Best Fantastical Alternative for Google Calendar Users (2026)

If you opened Fantastical, set up your Google Calendar, and never touched any of the iCloud, Exchange, or CalDAV options — you are paying $57 to $84 per year for an app you are using at maybe 30% of capacity. That is the case for finding a Fantastical alternative for Google Calendar users on Mac, and it is the reason this post exists.
I build hora Calendar, a native macOS Google Calendar client. So this list isn't unbiased — but it is honest. I'll tell you where Fantastical is still the right answer, where BusyCal beats hora, and where each free option falls down. By the end you should know which app fits your specific Google-on-Mac workflow, not just "the seven most popular ones in 2026."
Why Fantastical Users Are Looking for Alternatives in 2026
Three things converged this year and pushed a lot of people to start shopping:
The price. Fantastical Premium is $4.75/month billed annually ($57/year), or $6.99/month if you pay monthly ($84/year). According to a Morgen breakdown, users have called out a roughly 40% price increase over time. For people who bought Fantastical when it was a one-time purchase years ago, the SaaS pivot still stings.
The free tier is intentionally thin. Fantastical's free version gives you a calendar, three-day weather, one calendar set, and home screen widgets. Multiple calendar sets, the scheduling tools (Openings, Meeting Proposals), travel time, and extended weather forecasts are all gated behind Premium. If you've ever opened the free version and felt like the good buttons were greyed out, that is by design.
The features-you-don't-use problem. Fantastical is a Swiss Army knife. It supports iCloud, Google, Exchange, Microsoft 365, CalDAV, and Office 365 directly, plus a scheduling marketplace, an interview scheduler, and a meeting proposals system. If you only have Google Calendar plugged in, you are paying for surface area you will never touch. That's a fine deal if you also use iCloud reminders and an Exchange work account. It's a worse deal if you don't.

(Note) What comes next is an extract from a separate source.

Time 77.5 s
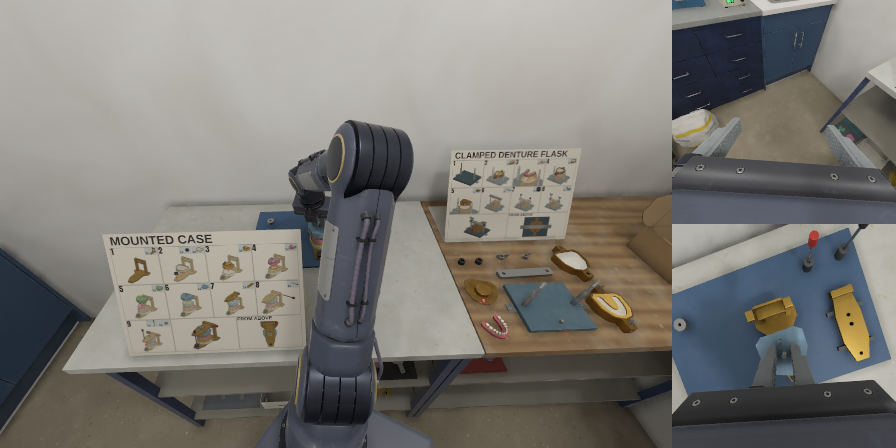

The market noticed. The top organic results for "fantastical alternative" are now dominated by competing calendar SaaS — Morgen, ClickUp, Carly, alfred — each pushing their own product behind a listicle. None of them lead with "what if you only use Google Calendar?" That gap is what the rest of this post tries to fill.
What You Actually Need (and Don't) From a Google Calendar App on Mac
Before the list, the wedge. If you are a Google-Calendar-only Mac user, this is your real shopping list:
Things that matter:
- Native macOS app — not Electron, not a webview. Memory, battery, and feel all hinge on this. (I wrote a long take on native vs Electron vs PWA if you want the full receipts.)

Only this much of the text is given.